The only prop in this production was a hanging brass lamp. It was effectively used to interrogate Christ, but also served to bathe his face in a dazzling chiaroscuro glow. He was bound with his hands behind his back, blindfolded and on his knees while questioned by Pilate. At one point, Christ collapsed as an angry chorus, faces distorted by hatred, cry out ‘kreuzige’ (‘crucify’). These are not the easiest positions from which to sing, yet Williams’s versatile baritone ably projected Christ’s human vulnerability and his unassailable divinity, even his final whispered ‘Es ist vollbracht’ (‘It is finished’).
Georg Nigl (replacing Christian Gerhaher) gave us a dark-suited and strikingly contemporary Pilate, a kindly yet weak political placeman, whose question to Jesus ‘was ist Wahrheit’? (‘what is truth?’) sought to abrogate moral responsibility for his actions which, in the current climate, is all too familiar.

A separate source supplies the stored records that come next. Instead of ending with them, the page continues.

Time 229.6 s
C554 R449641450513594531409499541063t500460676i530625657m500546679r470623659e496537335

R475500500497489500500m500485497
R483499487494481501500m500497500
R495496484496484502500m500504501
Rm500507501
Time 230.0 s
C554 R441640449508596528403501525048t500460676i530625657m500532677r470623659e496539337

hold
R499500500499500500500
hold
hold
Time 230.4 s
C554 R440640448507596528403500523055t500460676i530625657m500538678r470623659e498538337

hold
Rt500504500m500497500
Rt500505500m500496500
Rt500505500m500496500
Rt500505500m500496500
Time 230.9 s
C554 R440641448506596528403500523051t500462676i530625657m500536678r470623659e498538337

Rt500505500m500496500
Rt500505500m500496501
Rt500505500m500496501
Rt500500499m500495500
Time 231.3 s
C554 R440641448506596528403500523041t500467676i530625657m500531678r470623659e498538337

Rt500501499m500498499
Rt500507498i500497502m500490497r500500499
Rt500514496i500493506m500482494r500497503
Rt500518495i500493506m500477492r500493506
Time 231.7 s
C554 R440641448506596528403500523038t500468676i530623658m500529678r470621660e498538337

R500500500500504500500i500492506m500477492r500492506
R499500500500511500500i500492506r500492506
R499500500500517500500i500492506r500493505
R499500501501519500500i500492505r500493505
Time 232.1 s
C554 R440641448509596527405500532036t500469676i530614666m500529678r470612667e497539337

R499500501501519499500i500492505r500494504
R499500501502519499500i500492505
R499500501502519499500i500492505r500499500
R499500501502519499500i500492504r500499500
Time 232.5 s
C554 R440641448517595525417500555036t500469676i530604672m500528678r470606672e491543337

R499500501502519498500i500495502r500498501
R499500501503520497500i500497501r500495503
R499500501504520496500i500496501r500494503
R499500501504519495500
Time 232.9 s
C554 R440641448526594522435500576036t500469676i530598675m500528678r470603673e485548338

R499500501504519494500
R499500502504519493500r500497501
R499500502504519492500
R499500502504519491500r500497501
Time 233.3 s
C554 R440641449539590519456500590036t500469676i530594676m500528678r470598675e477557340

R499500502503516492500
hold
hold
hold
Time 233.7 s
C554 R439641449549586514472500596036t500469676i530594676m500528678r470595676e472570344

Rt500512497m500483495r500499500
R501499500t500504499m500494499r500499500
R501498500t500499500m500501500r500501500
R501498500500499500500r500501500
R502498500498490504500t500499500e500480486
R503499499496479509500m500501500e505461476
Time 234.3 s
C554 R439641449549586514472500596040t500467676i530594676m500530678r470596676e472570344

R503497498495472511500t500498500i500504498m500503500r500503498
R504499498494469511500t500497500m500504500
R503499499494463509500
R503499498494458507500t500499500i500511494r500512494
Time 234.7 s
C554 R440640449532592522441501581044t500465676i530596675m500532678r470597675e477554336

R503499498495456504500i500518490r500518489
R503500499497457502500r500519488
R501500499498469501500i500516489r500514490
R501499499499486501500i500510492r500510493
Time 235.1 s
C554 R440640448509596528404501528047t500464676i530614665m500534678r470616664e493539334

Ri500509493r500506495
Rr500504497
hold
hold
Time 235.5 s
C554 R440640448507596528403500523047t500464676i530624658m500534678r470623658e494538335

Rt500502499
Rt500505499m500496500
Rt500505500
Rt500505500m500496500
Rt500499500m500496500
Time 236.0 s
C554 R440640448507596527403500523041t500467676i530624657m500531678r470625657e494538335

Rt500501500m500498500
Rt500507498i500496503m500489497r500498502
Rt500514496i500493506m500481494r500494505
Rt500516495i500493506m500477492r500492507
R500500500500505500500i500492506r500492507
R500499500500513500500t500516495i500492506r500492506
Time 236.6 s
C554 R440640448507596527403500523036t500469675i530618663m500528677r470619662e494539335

The singers in supporting roles were all of the highest quality. Tenor Andrew Staples sang throughout with brilliant intensity, ferociously spitting out the jagged rhythms of ‘Ach, mein Sinn’ (‘Oh my soul’). Christine Rice, a rich soft-grained mezzo-soprano, provided the only flash of colour in a scarlet gown, and poured out her grief-stricken arias over Christ’s crucified body as if her heart was truly broken, while soprano Camilla Tilling’s more restrained grief was conveyed with rare purity.
Presiding over, or rather, participating within this heavenly ensemble of musicians and singers was Sir Simon Rattle. Moving inconspicuously between his rostrum and the singers, he gently drew out and wove together the manifold threads of Bach’s rich tapestry, thereby helping to retell a familiar story with power and passion.